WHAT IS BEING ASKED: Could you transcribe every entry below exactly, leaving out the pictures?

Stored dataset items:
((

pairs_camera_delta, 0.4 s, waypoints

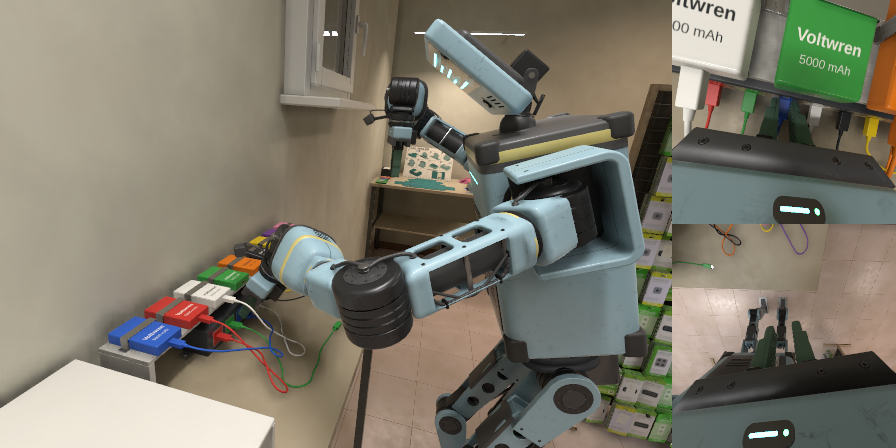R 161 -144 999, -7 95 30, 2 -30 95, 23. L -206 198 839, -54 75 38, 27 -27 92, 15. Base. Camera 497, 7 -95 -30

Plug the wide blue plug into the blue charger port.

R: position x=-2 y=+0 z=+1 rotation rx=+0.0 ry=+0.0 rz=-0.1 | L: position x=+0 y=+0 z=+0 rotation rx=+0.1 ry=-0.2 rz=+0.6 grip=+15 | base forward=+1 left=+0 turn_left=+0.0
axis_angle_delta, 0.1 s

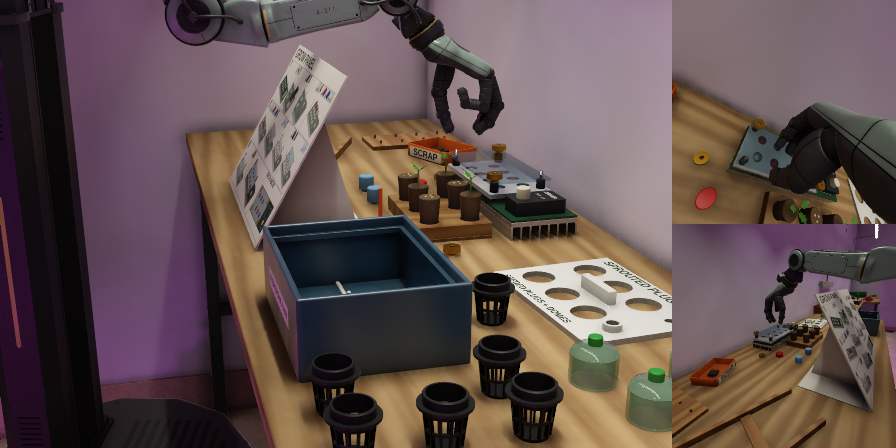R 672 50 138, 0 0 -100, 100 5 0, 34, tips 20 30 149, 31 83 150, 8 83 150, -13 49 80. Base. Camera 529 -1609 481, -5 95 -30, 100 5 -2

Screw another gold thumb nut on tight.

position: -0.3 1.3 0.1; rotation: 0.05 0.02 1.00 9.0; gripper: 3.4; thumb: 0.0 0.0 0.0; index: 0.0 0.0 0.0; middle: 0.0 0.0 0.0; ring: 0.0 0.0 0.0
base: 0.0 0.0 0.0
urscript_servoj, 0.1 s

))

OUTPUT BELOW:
pairs_camera_delta, 0.4 s, waypoints

R 161 -144 999, -7 95 30, 2 -30 95, 23. L -206 198 839, -54 75 38, 27 -27 92, 15. Base. Camera 497, 7 -95 -30

Plug the wide blue plug into the blue charger port.

R: position x=-2 y=+0 z=+1 rotation rx=+0.0 ry=+0.0 rz=-0.1 | L: position x=+0 y=+0 z=+0 rotation rx=+0.1 ry=-0.2 rz=+0.6 grip=+15 | base forward=+1 left=+0 turn_left=+0.0
axis_angle_delta, 0.1 s

R 672 50 138, 0 0 -100, 100 5 0, 34, tips 20 30 149, 31 83 150, 8 83 150, -13 49 80. Base. Camera 529 -1609 481, -5 95 -30, 100 5 -2

Screw another gold thumb nut on tight.

position: -0.3 1.3 0.1; rotation: 0.05 0.02 1.00 9.0; gripper: 3.4; thumb: 0.0 0.0 0.0; index: 0.0 0.0 0.0; middle: 0.0 0.0 0.0; ring: 0.0 0.0 0.0
base: 0.0 0.0 0.0
urscript_servoj, 0.1 s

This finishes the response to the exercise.